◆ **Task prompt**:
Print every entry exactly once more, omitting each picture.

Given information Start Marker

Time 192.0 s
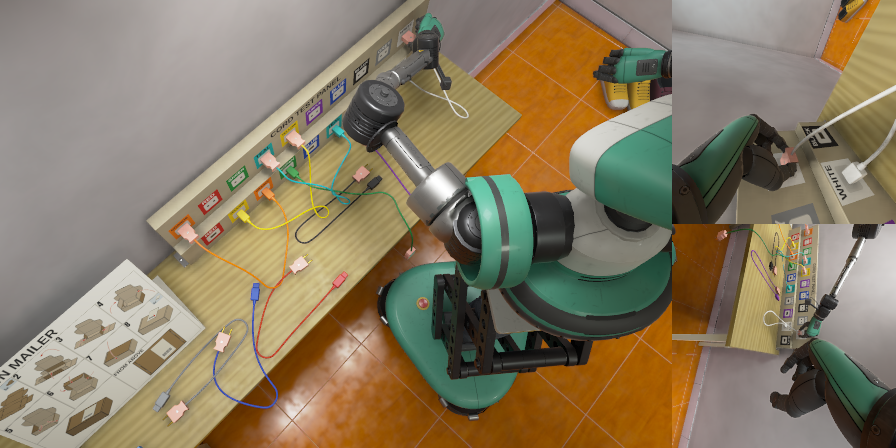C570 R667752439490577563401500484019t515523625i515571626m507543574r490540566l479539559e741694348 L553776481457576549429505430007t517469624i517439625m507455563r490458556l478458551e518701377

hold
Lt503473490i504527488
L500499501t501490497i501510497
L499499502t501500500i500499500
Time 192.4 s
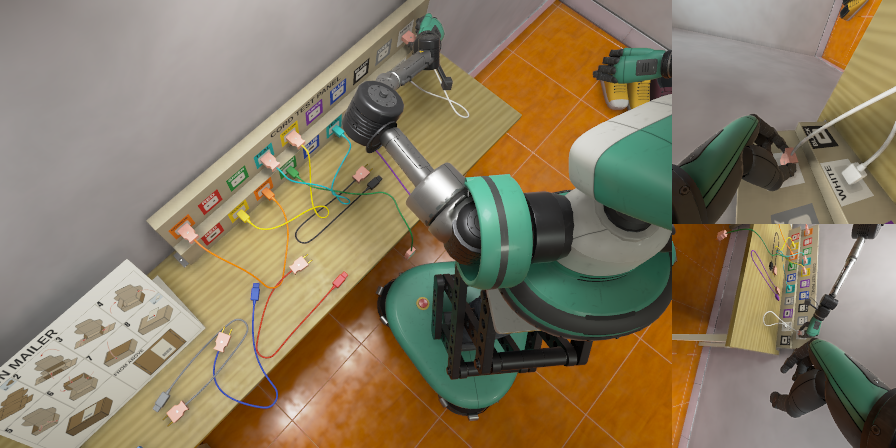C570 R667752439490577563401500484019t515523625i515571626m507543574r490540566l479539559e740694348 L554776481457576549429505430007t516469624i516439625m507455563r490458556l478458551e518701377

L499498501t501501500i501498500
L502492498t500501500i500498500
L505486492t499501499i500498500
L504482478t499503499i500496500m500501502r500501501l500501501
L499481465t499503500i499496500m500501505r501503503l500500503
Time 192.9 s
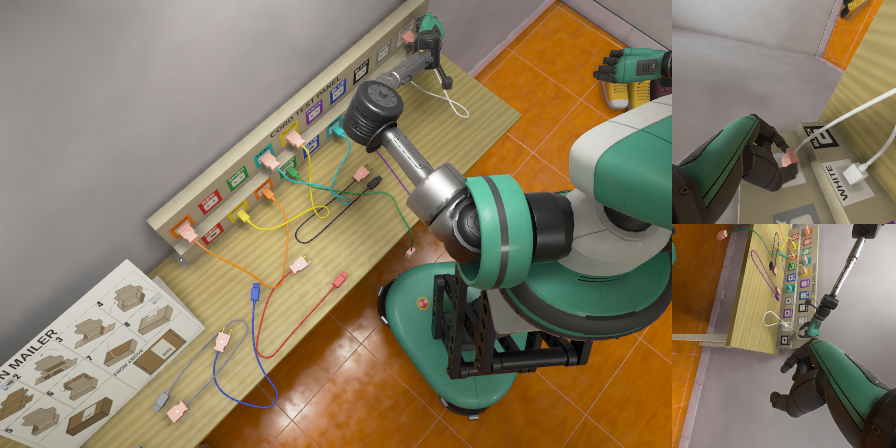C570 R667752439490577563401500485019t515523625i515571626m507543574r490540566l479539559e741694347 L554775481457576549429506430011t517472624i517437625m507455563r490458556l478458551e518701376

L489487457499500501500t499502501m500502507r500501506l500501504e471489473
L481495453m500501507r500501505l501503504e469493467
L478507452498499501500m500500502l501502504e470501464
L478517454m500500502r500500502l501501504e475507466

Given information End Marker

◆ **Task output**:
Time 192.0 s
C570 R667752439490577563401500484019t515523625i515571626m507543574r490540566l479539559e741694348 L553776481457576549429505430007t517469624i517439625m507455563r490458556l478458551e518701377

hold
Lt503473490i504527488
L500499501t501490497i501510497
L499499502t501500500i500499500
Time 192.4 s
C570 R667752439490577563401500484019t515523625i515571626m507543574r490540566l479539559e740694348 L554776481457576549429505430007t516469624i516439625m507455563r490458556l478458551e518701377

L499498501t501501500i501498500
L502492498t500501500i500498500
L505486492t499501499i500498500
L504482478t499503499i500496500m500501502r500501501l500501501
L499481465t499503500i499496500m500501505r501503503l500500503
Time 192.9 s
C570 R667752439490577563401500485019t515523625i515571626m507543574r490540566l479539559e741694347 L554775481457576549429506430011t517472624i517437625m507455563r490458556l478458551e518701376

L489487457499500501500t499502501m500502507r500501506l500501504e471489473
L481495453m500501507r500501505l501503504e469493467
L478507452498499501500m500500502l501502504e470501464
L478517454m500500502r500500502l501501504e475507466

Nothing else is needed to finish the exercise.